Sun Had An Evil Twin And It Probably Wiped Out The Dinosaurs
We all have known or at least heard that the dinosaurs were wiped due to a catastrophic comet. Several theories have been given in this regard, but what if we tell you this event occurred due to an evil twin of our very own Sun?
At least that’s what two highly-respected stargazers from the University of Berkeley and the Smithsonian Astrophysical Observatory at Harvard University suspect. After analyzing data from a radio survey conducted on the Perseus molecular cloud, packed with newly formed stars, the astronomers have confirmed that most stars, including our Sun, had at least one sibling.
Study To Take Account Of Stars And Their Siblings
Scientists Sarah Sadavoy and Steven Stahler conducted the survey to determine what percentage of young stars like our sun form in pairs. They ran a series of statistical models that took into account the numbers of both single stars and binary stars within the cloud. Surprisingly, the only model that could reproduce the data was one in which all stars form initially as wide binaries, with 500 AU between them (distance 17 times that of Neptune to the sun). Meaning, over first million years of their lives, the stars either shrink into a truly binary system or split up, like the Sun and its sibling.
However, the authors caution that the findings need to be checked in other star-forming clouds, and more work needs to be done to understand this phenomenon. “Our work is a step forward in understanding both how binaries form and also the role that binaries play in early stellar evolution,” said Stahler, adding, even our Sun probably had a sibling long time ago.

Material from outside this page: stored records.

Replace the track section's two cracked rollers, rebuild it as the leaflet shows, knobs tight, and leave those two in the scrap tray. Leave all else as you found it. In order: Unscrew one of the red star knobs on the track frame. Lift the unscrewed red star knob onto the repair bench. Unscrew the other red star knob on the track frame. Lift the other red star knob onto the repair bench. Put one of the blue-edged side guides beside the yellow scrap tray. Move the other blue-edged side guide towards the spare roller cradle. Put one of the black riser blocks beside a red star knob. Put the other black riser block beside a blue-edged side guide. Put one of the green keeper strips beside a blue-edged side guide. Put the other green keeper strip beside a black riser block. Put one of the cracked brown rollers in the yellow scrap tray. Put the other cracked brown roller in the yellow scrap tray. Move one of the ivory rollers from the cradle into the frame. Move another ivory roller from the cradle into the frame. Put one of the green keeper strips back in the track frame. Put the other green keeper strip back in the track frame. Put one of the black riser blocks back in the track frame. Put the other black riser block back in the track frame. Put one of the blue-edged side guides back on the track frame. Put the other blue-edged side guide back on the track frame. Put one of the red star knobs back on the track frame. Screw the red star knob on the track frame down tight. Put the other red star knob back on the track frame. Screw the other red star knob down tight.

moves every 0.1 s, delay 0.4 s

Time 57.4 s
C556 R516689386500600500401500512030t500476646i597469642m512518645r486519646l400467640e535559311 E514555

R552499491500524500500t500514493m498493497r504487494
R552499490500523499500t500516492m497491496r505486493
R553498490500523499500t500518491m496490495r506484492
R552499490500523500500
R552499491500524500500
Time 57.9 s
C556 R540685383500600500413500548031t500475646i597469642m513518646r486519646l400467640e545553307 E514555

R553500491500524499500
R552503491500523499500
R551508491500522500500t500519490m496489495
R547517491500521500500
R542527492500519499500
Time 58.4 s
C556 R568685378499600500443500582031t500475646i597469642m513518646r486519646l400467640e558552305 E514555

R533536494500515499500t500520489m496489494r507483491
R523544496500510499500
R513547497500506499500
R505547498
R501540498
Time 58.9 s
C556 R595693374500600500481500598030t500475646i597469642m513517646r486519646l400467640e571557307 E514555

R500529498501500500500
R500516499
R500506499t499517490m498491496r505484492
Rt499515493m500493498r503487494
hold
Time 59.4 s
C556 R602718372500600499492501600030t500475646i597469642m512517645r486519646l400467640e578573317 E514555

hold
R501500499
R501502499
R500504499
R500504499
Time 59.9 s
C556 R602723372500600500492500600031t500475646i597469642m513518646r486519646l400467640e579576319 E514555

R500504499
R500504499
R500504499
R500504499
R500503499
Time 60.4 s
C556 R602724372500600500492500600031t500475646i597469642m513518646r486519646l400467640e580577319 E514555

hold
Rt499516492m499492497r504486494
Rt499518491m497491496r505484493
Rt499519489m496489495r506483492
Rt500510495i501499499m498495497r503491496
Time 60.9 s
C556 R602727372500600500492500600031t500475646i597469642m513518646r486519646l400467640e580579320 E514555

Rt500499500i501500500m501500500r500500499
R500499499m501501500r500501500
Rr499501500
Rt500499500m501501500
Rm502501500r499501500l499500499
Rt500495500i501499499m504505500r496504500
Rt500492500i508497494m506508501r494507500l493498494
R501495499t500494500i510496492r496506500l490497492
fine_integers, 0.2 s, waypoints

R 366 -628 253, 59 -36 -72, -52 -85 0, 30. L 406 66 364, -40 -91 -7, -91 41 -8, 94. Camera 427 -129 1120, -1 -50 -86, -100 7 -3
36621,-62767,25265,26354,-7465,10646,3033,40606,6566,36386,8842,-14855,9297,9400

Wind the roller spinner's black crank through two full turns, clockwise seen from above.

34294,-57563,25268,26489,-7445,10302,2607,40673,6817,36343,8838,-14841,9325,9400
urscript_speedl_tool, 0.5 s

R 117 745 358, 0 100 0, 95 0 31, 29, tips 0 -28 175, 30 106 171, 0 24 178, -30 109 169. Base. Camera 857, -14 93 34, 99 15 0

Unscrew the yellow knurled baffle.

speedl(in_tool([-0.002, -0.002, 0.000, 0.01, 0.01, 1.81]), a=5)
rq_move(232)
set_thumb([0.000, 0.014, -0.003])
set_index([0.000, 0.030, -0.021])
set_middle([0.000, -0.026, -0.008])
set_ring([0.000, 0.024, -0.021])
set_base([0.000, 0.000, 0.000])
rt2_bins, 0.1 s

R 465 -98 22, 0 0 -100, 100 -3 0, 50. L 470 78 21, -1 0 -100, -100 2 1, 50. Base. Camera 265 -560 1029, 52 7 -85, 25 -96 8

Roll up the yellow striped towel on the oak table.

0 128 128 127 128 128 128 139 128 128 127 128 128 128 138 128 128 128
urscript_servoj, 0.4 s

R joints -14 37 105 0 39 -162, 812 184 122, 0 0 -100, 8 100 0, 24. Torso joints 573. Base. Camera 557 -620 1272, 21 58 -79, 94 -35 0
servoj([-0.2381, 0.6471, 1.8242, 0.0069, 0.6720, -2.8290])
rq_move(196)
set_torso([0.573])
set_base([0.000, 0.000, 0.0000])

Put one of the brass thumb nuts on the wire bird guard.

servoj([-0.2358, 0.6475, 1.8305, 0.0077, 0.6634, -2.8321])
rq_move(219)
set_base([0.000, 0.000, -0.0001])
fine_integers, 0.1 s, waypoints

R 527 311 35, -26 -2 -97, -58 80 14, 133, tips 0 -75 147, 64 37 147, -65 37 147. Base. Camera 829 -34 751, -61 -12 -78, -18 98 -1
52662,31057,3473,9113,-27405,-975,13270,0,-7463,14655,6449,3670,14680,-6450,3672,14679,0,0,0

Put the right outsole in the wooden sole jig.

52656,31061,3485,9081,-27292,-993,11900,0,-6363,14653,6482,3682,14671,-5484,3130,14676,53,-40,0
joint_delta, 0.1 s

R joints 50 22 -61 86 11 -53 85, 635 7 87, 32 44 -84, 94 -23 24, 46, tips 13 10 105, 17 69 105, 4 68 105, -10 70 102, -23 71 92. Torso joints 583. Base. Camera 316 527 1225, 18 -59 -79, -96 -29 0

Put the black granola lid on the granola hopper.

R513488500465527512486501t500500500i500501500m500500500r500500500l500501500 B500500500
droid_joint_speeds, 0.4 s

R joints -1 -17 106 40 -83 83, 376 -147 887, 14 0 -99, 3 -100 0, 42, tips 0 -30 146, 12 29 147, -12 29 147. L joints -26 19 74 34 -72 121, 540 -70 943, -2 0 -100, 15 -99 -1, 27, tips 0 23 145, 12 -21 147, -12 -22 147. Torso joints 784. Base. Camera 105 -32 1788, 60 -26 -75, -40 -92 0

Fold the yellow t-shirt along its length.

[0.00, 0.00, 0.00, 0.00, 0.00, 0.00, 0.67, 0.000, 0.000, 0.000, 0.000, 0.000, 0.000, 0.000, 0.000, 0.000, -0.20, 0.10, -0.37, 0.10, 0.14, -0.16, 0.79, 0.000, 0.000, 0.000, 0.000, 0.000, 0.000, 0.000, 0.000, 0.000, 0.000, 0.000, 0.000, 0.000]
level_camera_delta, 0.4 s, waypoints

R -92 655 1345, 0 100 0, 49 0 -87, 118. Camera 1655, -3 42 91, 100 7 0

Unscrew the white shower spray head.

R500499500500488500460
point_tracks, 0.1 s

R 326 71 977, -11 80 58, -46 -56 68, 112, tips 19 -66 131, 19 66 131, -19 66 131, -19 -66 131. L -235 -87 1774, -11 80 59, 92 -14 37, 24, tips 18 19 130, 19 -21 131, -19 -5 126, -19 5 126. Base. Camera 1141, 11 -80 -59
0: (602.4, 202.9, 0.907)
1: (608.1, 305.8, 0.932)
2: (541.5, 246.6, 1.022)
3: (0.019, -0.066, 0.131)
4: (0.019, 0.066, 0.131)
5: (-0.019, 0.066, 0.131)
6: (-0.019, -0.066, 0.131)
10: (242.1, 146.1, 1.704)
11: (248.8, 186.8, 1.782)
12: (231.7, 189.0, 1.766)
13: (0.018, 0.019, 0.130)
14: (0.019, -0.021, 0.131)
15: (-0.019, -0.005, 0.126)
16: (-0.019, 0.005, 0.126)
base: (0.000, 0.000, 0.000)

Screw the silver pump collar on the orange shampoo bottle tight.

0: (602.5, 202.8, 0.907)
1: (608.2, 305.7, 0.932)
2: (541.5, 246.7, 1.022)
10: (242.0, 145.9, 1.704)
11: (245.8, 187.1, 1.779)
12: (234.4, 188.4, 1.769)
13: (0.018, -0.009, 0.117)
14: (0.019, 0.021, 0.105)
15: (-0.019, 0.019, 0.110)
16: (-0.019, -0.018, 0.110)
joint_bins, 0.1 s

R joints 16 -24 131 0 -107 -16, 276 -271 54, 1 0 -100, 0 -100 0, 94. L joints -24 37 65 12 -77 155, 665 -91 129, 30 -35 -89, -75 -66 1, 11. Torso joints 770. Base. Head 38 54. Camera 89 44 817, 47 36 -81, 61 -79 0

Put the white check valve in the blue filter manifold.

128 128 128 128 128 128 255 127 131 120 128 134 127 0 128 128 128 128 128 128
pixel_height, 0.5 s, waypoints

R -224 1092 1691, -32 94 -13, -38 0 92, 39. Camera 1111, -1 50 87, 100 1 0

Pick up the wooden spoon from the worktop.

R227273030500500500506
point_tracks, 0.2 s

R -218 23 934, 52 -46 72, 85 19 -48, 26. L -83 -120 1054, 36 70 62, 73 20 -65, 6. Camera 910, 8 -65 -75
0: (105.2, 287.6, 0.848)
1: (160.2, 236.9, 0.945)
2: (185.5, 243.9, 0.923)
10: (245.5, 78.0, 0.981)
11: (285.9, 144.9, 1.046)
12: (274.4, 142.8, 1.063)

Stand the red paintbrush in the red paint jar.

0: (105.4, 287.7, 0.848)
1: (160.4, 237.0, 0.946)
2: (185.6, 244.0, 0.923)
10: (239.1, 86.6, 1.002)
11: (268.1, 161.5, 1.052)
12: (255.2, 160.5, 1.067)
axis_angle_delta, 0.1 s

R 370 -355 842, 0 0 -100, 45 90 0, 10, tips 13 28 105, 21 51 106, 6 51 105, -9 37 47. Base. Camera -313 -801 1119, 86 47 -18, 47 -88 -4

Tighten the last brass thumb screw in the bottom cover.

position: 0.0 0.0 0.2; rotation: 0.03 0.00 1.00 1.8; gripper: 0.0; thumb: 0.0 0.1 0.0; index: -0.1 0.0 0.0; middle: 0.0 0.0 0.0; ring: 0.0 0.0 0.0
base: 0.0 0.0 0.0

While scientists haven’t been able to prove the existence of this twin, a hypothesis suggests it wreaks havoc every now and then. The Sun’s sibling, aptly dubbed Nemesis, has been proposed as the reason behind an apparent 27-million-year cycle of extinctions on Earth, including the one that saw off most of the dinosaurs.
But, it’s highly unlikely we’ll ever see it again. In a statement, Berkeley suggested the evil sibling of our Sun kicked an asteroid into the Earth’s orbit, exterminating the dinosaurs, but added that it “escaped and mixed with all the other stars in our region of the Milky Way galaxy, never to be seen again”.
All told, this study tells us a lot about stars and their early days but also leaves a number of questions unanswered about our own shining star. Although, hopes are high that NASA plans to check all the boxes with the launch of Parker Solar Probe, the first spacecraft to touch the Sun’s atmosphere, in 2018.